Does Medigap Cover Prescription Drugs?
Unravel the relationship between Medigap and prescription drug coverage. Understand how to combine Medicare options for complete health care.
Unravel the relationship between Medigap and prescription drug coverage. Understand how to combine Medicare options for complete health care.
Medigap, also known as Medicare Supplement Insurance, is a private health insurance policy designed to work alongside Original Medicare. Its primary role is to help cover some of the out-of-pocket costs that Original Medicare (Part A and Part B) does not fully pay. These expenses can include deductibles, coinsurance, and copayments for services covered by Medicare Parts A and B. By filling these “gaps,” Medigap policies can reduce a beneficiary’s financial exposure to medical expenses.
Medigap plans do not cover outpatient prescription drugs. This is because Medigap policies are designed to supplement Original Medicare, which itself does not cover most outpatient prescription drugs. As Medigap fills cost-sharing gaps for services covered by Original Medicare, it cannot provide coverage for services Original Medicare does not include.

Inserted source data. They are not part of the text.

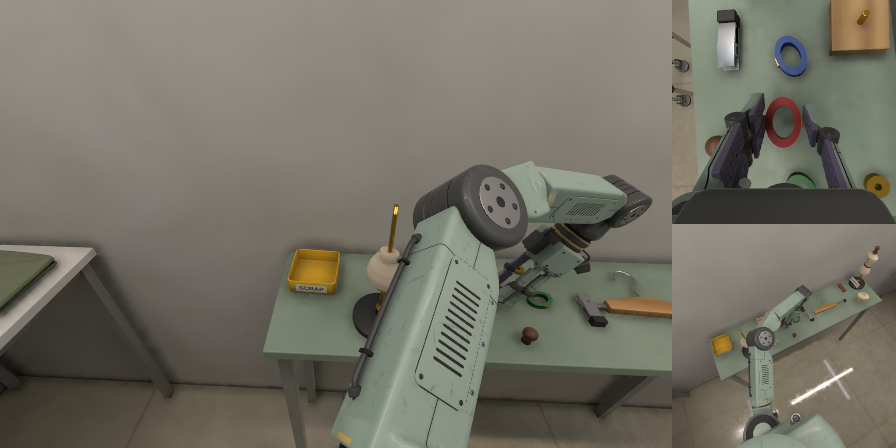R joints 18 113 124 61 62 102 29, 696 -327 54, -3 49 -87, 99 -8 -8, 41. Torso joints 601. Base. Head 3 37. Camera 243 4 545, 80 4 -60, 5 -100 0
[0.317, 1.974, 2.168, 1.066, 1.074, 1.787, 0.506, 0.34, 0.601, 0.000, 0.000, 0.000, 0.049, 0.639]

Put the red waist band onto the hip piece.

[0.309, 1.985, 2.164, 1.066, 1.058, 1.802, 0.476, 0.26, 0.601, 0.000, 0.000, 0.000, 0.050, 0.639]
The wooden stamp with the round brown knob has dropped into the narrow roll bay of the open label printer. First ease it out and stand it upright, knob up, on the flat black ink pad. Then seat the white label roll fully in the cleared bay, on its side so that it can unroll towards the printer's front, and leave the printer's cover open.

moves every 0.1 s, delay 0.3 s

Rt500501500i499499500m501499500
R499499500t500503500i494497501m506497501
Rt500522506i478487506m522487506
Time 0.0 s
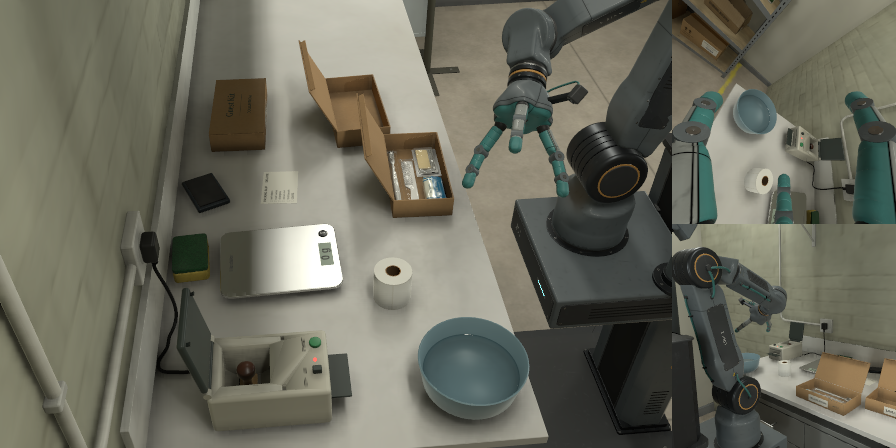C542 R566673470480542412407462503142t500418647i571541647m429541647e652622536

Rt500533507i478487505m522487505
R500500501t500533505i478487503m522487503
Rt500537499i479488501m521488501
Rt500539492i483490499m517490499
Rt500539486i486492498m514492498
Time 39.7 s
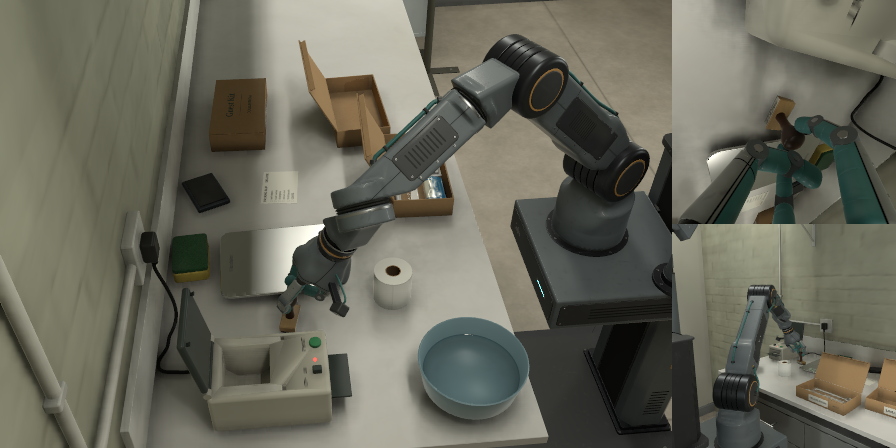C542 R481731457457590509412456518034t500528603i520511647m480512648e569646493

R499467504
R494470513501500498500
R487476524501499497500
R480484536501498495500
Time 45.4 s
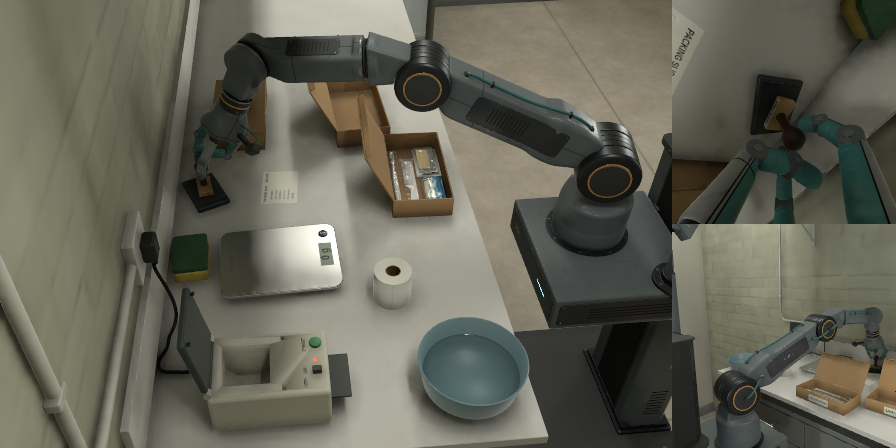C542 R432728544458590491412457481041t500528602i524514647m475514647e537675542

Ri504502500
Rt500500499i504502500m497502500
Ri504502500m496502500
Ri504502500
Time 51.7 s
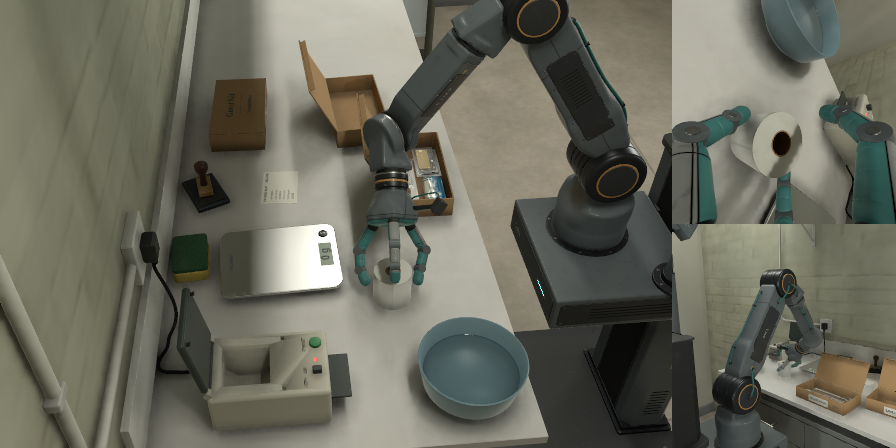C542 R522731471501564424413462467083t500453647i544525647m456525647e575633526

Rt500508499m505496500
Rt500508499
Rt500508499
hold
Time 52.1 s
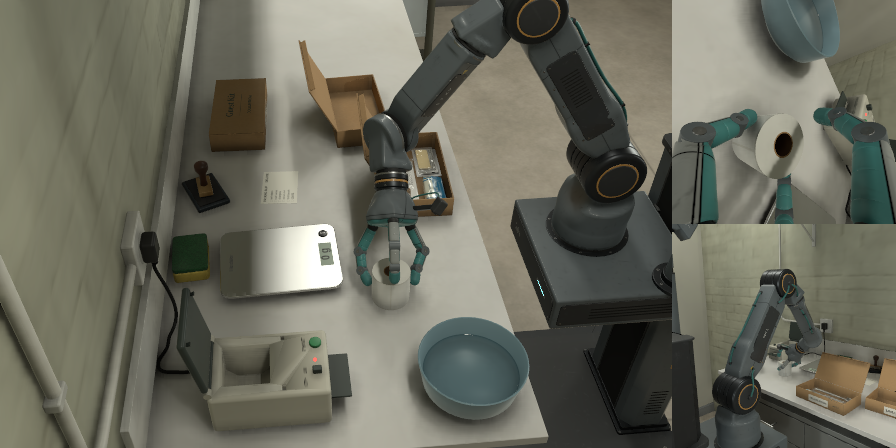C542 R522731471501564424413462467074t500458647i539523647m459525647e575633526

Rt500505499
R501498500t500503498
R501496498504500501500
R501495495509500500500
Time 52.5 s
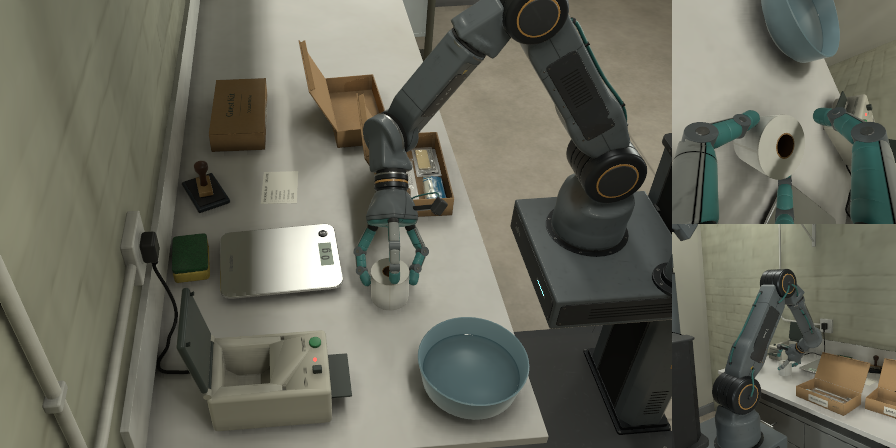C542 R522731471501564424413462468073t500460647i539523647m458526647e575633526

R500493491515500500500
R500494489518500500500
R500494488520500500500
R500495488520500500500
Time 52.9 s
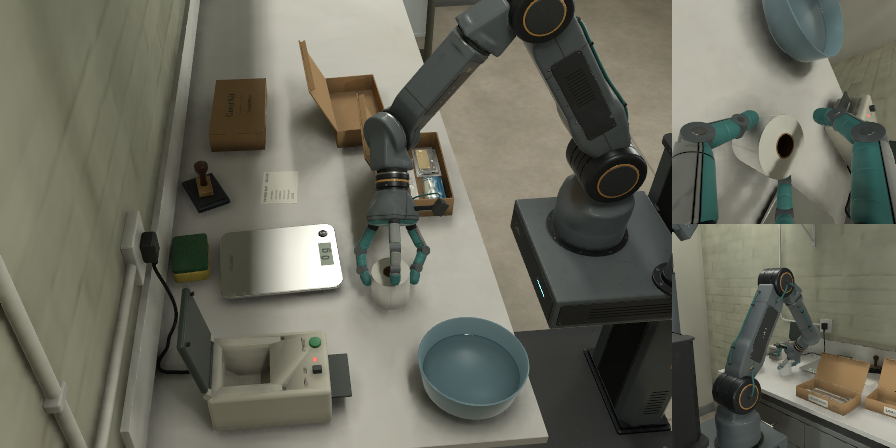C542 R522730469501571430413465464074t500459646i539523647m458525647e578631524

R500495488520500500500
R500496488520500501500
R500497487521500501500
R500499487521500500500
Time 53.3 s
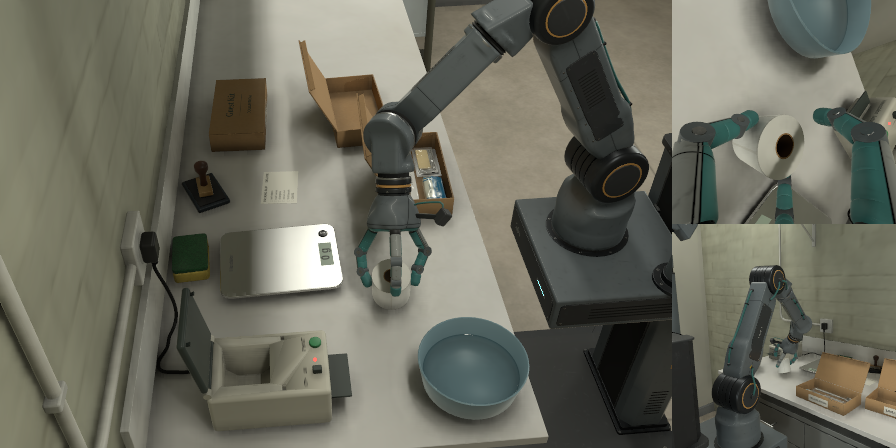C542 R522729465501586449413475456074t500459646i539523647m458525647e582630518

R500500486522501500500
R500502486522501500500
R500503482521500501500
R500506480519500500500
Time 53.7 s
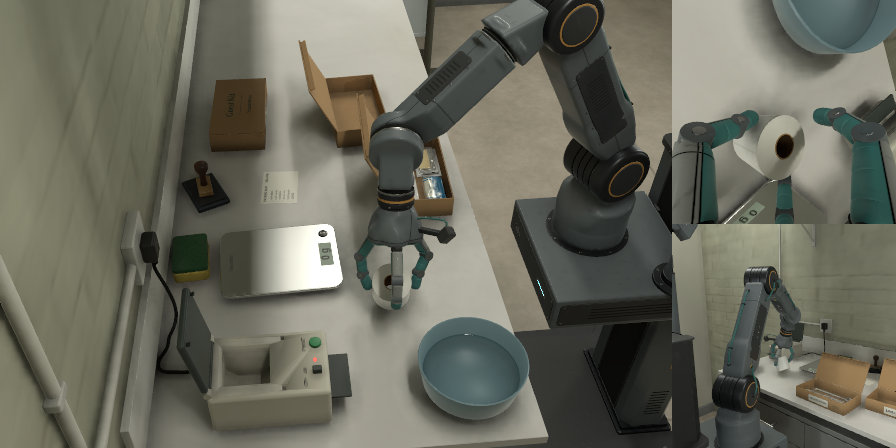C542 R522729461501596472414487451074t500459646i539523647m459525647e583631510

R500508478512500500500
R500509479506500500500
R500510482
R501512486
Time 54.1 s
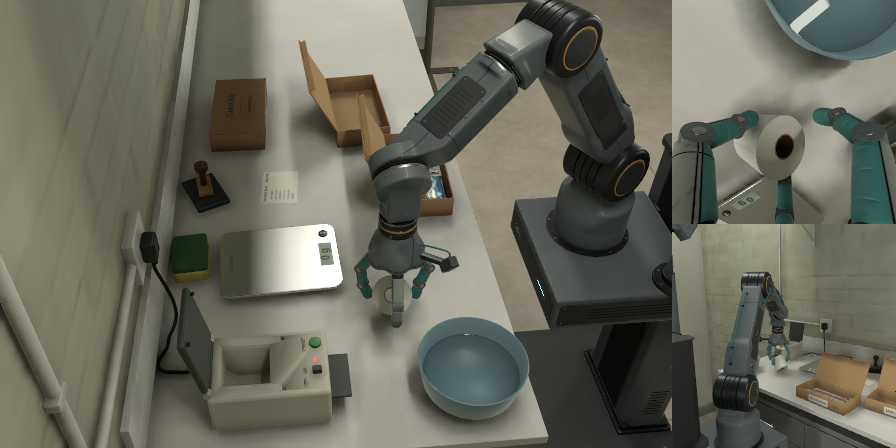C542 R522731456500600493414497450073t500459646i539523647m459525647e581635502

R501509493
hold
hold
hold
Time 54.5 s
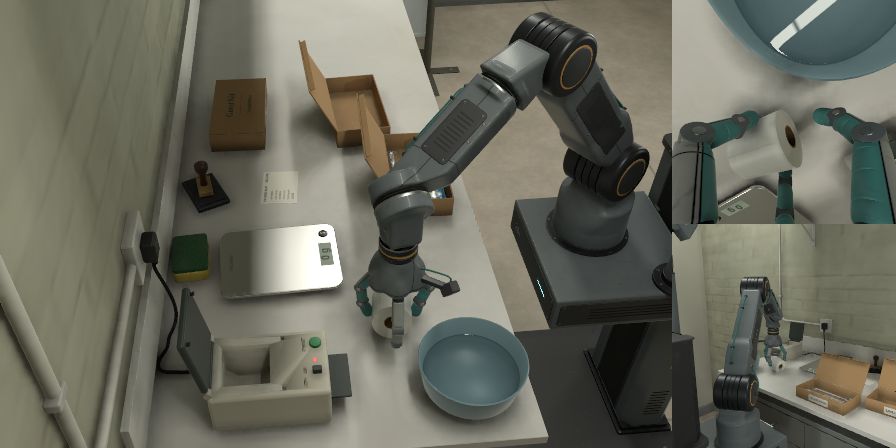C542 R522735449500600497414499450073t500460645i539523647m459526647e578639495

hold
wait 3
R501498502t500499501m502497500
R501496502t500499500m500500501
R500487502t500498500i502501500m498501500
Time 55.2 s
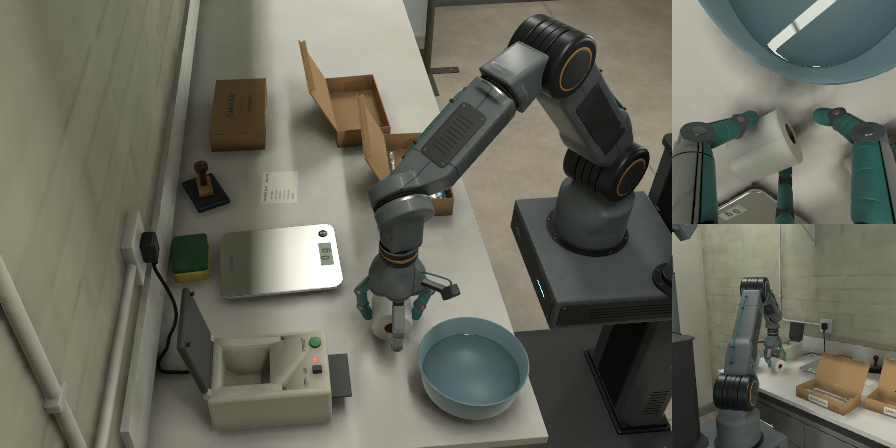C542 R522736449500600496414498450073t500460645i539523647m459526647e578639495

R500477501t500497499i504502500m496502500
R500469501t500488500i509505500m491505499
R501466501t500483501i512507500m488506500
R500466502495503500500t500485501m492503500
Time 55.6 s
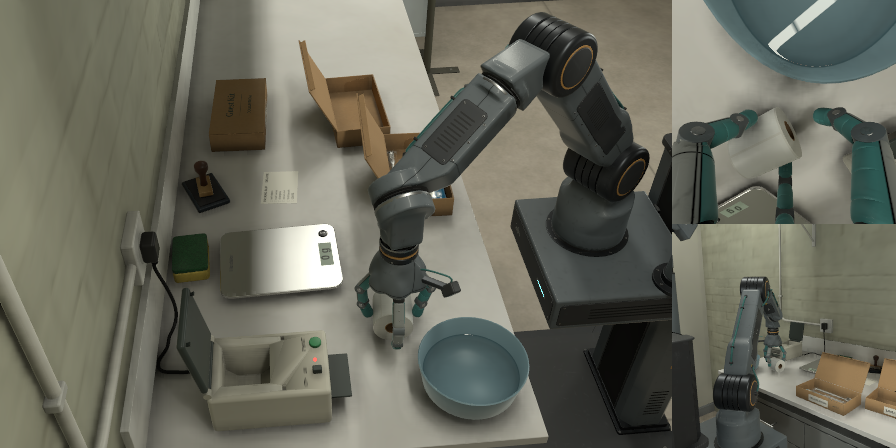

Medigap plans instead focus on costs like deductibles, coinsurance, and copayments associated with hospital stays, doctor visits, and durable medical equipment covered under Original Medicare Parts A and B. Federal laws standardize Medigap policies, ensuring all plans of the same letter (e.g., Plan G or Plan N) offer identical benefits, regardless of the private insurance company selling them. This standardization also legally prohibits these plans from including outpatient prescription drug coverage.
Medicare Part D, also known as Prescription Drug Plans, provides coverage for outpatient prescription drugs. These plans are offered by private insurance companies that have contracts with Medicare. Beneficiaries typically pay a monthly premium for this coverage, which is separate from any Medigap or Original Medicare premiums.
Part D plans also involve other out-of-pocket costs, such as an annual deductible, the amount you pay for covered drugs before the plan begins to pay. After meeting the deductible, you usually pay a copayment or coinsurance for each prescription. Each Part D plan has a formulary, a list of covered drugs organized into tiers, influencing your cost share. Plans also have coverage phases, including an initial coverage phase, and for some, a coverage gap, before catastrophic coverage may begin.
To be eligible for a Medicare Part D plan, you must have Medicare Part A and/or Part B and live within the service area of the plan you wish to join. Enrollment in Part D is typically done during specific periods throughout the year. The Initial Enrollment Period (IEP) for Part D spans seven months, beginning three months before you turn 65, including your birthday month, and extending three months after.
The Annual Enrollment Period (AEP) occurs every year from October 15th to December 7th, with coverage becoming effective on January 1st of the following year. During this time, individuals can join a new Part D plan or switch their existing plan. Special Enrollment Periods (SEPs) may also allow enrollment outside of these standard windows due to certain life events, such as moving to a new service area or losing other creditable drug coverage. You can choose a plan and enroll directly through the Medicare Plan Finder tool on Medicare.gov, or by contacting the chosen plan provider.
Medigap and Medicare Part D are distinct insurance policies serving different purposes within the Medicare system. A Medigap policy helps cover medical cost-sharing gaps in Original Medicare, while a Part D plan provides prescription drug coverage. Having a Medigap plan does not prevent you from enrolling in a Part D plan, and your Medigap coverage will not affect your Part D benefits.
These two types of plans work independently but can complement each other to offer more comprehensive financial protection. Medigap addresses out-of-pocket expenses for services covered by Original Medicare Parts A and B, such as hospital and doctor services, while Part D manages prescription medication costs. Many beneficiaries choose to enroll in both a Medigap plan and a standalone Part D plan to ensure broad coverage for both medical services and prescription drug needs.